- Yeşilova incident: Yeşilova Yeşilova (Turkey)
| Date | April 1991 |
| Location | Yeşilova, Turkey |
| Result | Royal Marines withdraw with supplies |

Belligerents
- United Kingdom: Turkey

Commanders and leaders
- Unknown: Unknown

Units involved
- Royal Marines: Turkish Armed Forces

Strength
- 30 marines: Several hundreds
- Casualties and losses: No casualties

= Yeşilova incident =

1991 armed standoff at a Turkish refugee camp

The Yeşilova incident was a reported armed standoff that took place at a refugee camp in Yeşilova, a small Turkish town near the border between Iraq and Turkey, between British Royal Marines and the Turkish Armed Forces. Local Turkish soldiers have been accused by reporter Robert Fisk of stealing essential goods and preventing medical care from deprived refugees in dire conditions, with a cholera outbreak ongoing. Other reporters such as Hugh Pope deny this version of the events.

==Background==
In March 1991, with the end of hostilities between Coalition forces and the Iraqi military, Iraqi President Saddam Hussein sought to quash the rising Shiite and Kurdish insurgents who were rebelling against his regime. Saddam managed to put down the rebellions with little effort but continued to persecute the Kurds in northern Iraq. Thousands of Kurdish and Assyrian civilians were displaced, most of them finding shelter in refugee camps in Turkey. Though coalition forces ultimately chose not to intervene against the crackdown, they did launch a massive humanitarian relief effort to at least help alleviate the plight of the refugees.

==The incident==
According to British journalist Robert Fisk, the only reporter present, in April 1991, a British Marines unit consisting of about thirty men was tasked with distributing relief supplies to 3,000 Kurds and Assyrians in Yeşilova under the watch of the Turkish military, but they found themselves in direct confrontation with the Turks. The Turkish soldiers, instead of cooperating with the British Marines in relief distribution, were charged with stealing blankets, bed linen, flour and food, including sixty boxes of water, intended for the refugees, forcing the Marines to intervene. The British Marines asked to transport the refugees out of the country, a request that was denied by the local Turkish commander. The Marines were thus forced to pile the supplies back into their helicopters to prevent further pillaging but also faced a possible firefight against the Turkish forces. On April 29, a detachment of diplomatic officials and CIA agents attached to the United States Embassy in Ankara arrived in Yeşilova to help defuse the situation. They found that various diseases, including cases of acute diarrhea and cholera, had broken out among the civilians in the camp and that the refugees had been deprived of medical services by the Turkish military.

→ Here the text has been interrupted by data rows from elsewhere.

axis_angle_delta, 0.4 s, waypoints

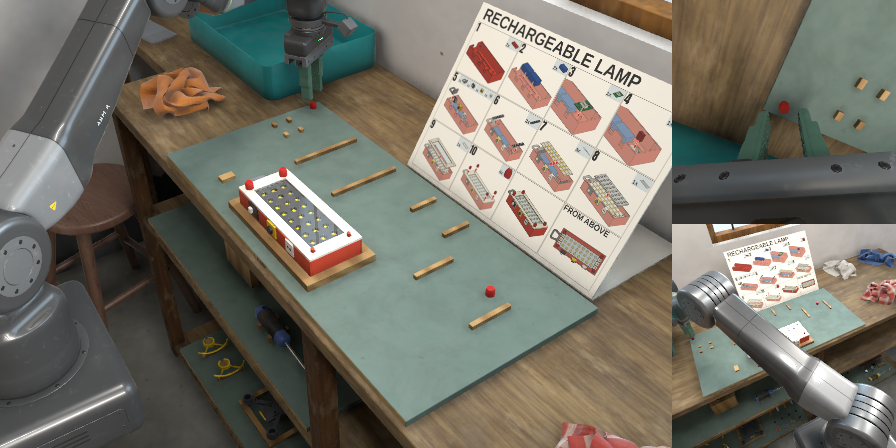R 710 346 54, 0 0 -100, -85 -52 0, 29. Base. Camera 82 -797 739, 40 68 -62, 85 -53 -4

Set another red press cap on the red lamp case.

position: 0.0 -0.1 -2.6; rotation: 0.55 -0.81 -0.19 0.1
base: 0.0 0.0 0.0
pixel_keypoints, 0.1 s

Fisk filed an article for the newspaper The Independent on April 30 from Diyarbakır, describing the confrontation between the Royal Marines and the Turkish soldiers. Fisk's report incensed Turkish authorities, who detained him in Diyarbakır. Turkey's Foreign Ministry and the army's Chief of Staff, General Doğan Güreş, denounced Fisk's article, claiming it was "planned, programmed propaganda." He was interrogated but eventually released and expelled from Turkey. Fisk speculated that charges were being prepared by the governor of Diyarbakır for "defaming" the Turkish military and later described the interrogation session as "pathetic and frightening."

Fisk's fellow journalist at the Independent, Hugh Pope stated that his "cavalier treatment of facts seems to be true" in the case, pointing out numerous inaccuracies in Fisk's account.

John Kifner of the New York Times also covered the story quoting a Royal Marines spokesman, Sgt. N. B. Durant, who described the incident between British and Turkish soldiers as a "Mexican standoff."

==Reactions==
The European Commission and numerous journalists protested and demanded an explanation from the Turkish government.